Brad Long: Um, it’s going to increase productivity, therefore it that can be deflationary. Labor, uh, you know, unemployment would be rising. We need to lower interest rates to accommodate greater investment in the economy to offset that risk. That is a departure, right? That would be saying the future state. Is this not the present or the past?

Brad Long: Um, I think the Fed is a long way to go to actually start thinking and acting that way. But we would see it, we would see it through their actions, through the dialogue, through the minutes. Um. And that would be one that the markets would have to grapple with and adjust because it would create greater degrees of uncertainty in fed policy, which historically has really not been beneficial to markets.

Brad Long: So we’ll see where it goes. We don’t really anticipate, especially just because of the change in chair that the Fed is now has a totally different beat to their drum and they’re doing something new and unique. Candidly, I think Kevin w is gonna walk into an environment where, you know now because of geopolitical risk, you have a headline inflation rising, yet unemployment remains low.

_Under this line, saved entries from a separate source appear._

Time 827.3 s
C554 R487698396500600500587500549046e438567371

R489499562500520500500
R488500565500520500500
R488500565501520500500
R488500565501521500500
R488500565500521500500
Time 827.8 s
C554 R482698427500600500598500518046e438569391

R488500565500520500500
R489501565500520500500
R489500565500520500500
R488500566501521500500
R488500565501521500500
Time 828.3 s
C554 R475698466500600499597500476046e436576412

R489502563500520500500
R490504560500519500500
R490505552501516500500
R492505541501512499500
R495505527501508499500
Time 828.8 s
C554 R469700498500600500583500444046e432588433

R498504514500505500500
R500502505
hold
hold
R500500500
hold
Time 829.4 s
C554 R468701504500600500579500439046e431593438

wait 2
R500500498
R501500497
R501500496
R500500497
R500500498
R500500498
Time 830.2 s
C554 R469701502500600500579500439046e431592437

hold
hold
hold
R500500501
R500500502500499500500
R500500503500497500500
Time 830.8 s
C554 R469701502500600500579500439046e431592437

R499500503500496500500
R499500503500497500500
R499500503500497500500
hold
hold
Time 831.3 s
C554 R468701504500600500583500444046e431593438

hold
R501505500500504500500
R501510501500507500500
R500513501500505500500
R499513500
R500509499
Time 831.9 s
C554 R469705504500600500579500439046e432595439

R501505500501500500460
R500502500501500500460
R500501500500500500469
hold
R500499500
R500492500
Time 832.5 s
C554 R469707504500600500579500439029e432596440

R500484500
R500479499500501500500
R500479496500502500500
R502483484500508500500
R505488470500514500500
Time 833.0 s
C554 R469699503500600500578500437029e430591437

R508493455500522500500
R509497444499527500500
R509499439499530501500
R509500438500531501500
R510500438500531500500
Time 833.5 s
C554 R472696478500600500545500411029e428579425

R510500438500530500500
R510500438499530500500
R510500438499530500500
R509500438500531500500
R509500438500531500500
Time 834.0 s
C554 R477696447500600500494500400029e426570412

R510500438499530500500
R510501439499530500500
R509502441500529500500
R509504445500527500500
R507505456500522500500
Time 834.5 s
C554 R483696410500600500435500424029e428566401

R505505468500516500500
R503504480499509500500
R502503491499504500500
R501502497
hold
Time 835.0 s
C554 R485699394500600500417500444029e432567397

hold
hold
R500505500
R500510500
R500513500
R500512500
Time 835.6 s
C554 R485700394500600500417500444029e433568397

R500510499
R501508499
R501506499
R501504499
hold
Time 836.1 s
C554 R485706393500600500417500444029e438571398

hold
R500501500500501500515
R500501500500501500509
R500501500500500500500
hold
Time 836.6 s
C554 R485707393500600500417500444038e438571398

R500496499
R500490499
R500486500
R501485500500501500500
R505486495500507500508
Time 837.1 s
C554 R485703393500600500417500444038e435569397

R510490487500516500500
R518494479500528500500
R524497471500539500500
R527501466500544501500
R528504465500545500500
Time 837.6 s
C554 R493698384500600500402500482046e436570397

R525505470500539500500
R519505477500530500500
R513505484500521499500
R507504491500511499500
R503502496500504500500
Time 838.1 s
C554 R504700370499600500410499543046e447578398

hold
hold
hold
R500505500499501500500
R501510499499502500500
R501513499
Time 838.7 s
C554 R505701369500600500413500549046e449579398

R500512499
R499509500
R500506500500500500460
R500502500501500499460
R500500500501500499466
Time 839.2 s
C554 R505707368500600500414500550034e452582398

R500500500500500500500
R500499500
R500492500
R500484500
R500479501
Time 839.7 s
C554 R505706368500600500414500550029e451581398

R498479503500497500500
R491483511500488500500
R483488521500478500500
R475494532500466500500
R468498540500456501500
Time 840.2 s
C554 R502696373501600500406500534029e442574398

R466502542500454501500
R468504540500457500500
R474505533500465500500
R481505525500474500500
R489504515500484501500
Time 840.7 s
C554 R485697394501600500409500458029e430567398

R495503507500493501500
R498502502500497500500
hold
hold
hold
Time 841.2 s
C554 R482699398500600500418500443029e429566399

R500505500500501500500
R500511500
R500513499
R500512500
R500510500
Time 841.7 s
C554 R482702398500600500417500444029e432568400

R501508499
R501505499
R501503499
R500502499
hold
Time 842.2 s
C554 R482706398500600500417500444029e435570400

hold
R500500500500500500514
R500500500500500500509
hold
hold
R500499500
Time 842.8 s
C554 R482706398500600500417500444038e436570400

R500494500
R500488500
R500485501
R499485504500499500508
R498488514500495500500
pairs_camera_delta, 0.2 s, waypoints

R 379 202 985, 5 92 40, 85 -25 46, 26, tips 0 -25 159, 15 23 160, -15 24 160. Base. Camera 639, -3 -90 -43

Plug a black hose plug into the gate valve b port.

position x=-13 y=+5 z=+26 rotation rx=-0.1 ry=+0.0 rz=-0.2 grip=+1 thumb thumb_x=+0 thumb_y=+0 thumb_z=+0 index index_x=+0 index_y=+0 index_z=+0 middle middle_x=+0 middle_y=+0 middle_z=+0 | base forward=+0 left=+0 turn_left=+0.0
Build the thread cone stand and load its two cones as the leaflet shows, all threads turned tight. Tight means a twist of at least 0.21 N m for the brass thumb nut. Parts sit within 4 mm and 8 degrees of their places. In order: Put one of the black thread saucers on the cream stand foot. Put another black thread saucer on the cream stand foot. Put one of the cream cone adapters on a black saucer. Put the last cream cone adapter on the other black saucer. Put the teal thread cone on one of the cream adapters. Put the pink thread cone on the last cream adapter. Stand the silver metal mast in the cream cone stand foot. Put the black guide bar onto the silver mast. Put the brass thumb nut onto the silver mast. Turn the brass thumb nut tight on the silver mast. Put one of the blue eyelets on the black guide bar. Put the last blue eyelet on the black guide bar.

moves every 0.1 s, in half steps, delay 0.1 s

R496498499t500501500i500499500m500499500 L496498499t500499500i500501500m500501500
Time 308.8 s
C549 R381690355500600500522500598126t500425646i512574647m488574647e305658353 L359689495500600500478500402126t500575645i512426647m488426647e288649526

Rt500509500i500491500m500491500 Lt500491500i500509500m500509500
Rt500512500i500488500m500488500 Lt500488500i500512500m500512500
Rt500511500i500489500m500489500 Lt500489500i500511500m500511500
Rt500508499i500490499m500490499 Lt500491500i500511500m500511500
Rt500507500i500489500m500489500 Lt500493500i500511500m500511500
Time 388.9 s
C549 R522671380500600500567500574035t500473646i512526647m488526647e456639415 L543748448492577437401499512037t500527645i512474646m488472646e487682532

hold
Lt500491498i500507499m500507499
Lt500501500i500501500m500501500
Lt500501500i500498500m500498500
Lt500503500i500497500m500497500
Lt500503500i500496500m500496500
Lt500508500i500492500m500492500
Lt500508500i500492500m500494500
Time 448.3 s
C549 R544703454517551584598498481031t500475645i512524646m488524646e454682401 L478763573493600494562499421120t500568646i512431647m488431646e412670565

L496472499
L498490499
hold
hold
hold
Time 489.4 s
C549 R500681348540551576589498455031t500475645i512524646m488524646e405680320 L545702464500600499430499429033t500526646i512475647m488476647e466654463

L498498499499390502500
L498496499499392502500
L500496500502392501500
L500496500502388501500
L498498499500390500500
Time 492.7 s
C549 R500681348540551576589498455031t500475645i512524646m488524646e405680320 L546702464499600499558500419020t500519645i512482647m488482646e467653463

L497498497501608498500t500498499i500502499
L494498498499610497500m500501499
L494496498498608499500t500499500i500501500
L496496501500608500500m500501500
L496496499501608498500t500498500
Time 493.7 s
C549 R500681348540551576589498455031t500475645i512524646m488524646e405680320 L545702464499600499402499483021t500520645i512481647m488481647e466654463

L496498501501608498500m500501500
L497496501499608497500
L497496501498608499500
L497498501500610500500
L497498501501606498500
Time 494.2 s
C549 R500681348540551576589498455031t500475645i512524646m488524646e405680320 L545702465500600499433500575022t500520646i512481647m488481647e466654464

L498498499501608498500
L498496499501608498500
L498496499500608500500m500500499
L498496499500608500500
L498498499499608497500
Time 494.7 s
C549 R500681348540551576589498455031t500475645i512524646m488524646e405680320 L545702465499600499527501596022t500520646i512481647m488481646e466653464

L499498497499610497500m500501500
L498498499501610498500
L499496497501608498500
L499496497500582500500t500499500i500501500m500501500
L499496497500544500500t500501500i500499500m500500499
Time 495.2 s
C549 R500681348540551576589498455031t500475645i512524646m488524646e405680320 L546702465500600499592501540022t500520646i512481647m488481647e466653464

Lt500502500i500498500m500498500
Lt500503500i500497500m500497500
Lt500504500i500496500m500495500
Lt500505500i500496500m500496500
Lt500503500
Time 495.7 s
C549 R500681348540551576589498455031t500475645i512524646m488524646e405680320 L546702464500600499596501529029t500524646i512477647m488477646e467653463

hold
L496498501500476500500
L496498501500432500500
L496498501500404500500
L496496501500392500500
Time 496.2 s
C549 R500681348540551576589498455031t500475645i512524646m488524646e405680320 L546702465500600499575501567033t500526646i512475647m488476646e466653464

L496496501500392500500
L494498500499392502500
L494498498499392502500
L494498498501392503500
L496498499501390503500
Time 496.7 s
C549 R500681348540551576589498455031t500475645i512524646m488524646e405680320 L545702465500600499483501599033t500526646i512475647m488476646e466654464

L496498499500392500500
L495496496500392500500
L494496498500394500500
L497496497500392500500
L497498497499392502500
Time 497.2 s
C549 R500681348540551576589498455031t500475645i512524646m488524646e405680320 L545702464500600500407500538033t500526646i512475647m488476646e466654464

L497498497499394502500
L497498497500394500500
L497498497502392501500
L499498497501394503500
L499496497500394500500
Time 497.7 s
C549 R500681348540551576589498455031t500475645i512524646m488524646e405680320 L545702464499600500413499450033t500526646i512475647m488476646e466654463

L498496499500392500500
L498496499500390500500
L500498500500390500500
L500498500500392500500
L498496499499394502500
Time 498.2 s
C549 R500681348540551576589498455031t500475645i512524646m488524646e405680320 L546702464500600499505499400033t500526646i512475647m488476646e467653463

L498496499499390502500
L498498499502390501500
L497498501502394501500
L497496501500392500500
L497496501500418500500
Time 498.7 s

Brad Long: Uh, he’s not gonna have open season on lowering interest rates, and so he, he’s gonna be pretty much stuck between a rock and a hard place, uh, until you start to see a crack in the either direction of that data.

Jon Meyer: Let’s pivot.

Brad Long: All right.

Jon Meyer: You and I have had a conversation in the past, and I’m gonna put you on spot here.

Brad Long: Good.

Jon Meyer: So the conversation we’ve had is when are we gonna stop talking about stocks, uh, or bonds as public stocks versus private stocks? Because private markets bring something different to a portfolio. Um, but at the same time, there are just, are fewer and fewer publicly traded stocks. And there, and there has to be a point where we say, listen, we’re to your point, maybe we’re getting too concentrated.

Jon Meyer: Um, so let’s just talk about that for a bit. You know, what do private markets bring to a portfolio? How far away from saying we’re not gonna have the conversation about private versus public, it’s just do you wanna be in stocks? Do you wanna be in bonds?

Brad Long: If you zoom all the way out and you think, again, I want to build a portfolio that helps me get to my goal.

Brad Long: Rate of return. A level of risk, let’s just use an apples to apples comparison. In the US there’s about 5,500 public listed stocks, right, that you can buy on exchange and trade, not that you would wanna buy or trade all of them. In the US private market, there’s over 205,000 companies that have a revenue of more than $10 million.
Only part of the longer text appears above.